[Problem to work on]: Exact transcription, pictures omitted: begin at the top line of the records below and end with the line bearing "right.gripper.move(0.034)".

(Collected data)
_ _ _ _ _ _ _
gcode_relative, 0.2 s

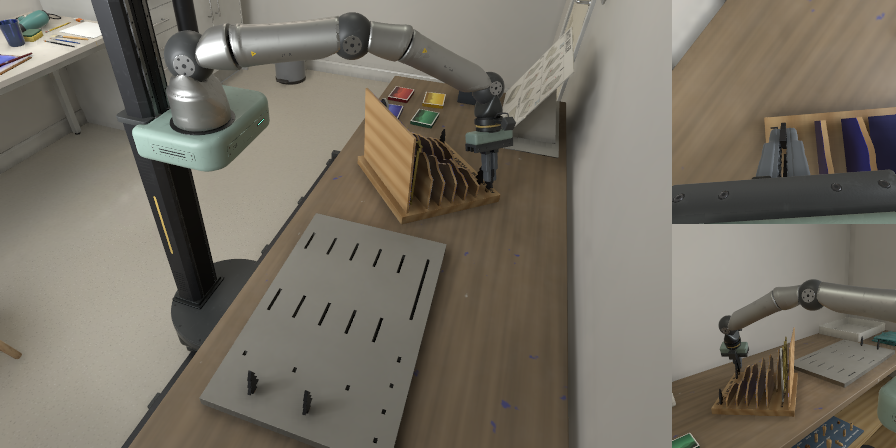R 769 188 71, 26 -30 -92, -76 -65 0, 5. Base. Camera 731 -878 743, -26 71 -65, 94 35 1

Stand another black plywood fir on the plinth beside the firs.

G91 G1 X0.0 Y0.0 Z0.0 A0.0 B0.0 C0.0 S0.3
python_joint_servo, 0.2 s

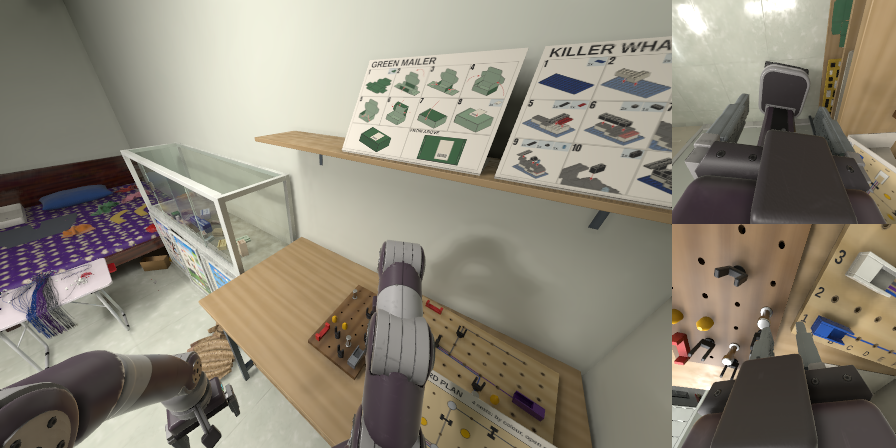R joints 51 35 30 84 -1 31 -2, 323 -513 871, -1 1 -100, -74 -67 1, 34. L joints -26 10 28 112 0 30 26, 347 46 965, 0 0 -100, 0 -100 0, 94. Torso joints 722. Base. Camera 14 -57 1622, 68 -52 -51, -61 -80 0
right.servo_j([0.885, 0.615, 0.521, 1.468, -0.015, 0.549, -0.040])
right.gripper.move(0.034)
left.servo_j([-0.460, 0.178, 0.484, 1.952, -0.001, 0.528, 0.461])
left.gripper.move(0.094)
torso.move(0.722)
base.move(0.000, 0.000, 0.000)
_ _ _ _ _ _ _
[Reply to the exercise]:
gcode_relative, 0.2 s

R 769 188 71, 26 -30 -92, -76 -65 0, 5. Base. Camera 731 -878 743, -26 71 -65, 94 35 1

Stand another black plywood fir on the plinth beside the firs.

G91 G1 X0.0 Y0.0 Z0.0 A0.0 B0.0 C0.0 S0.3
python_joint_servo, 0.2 s

R joints 51 35 30 84 -1 31 -2, 323 -513 871, -1 1 -100, -74 -67 1, 34. L joints -26 10 28 112 0 30 26, 347 46 965, 0 0 -100, 0 -100 0, 94. Torso joints 722. Base. Camera 14 -57 1622, 68 -52 -51, -61 -80 0
right.servo_j([0.885, 0.615, 0.521, 1.468, -0.015, 0.549, -0.040])
right.gripper.move(0.034)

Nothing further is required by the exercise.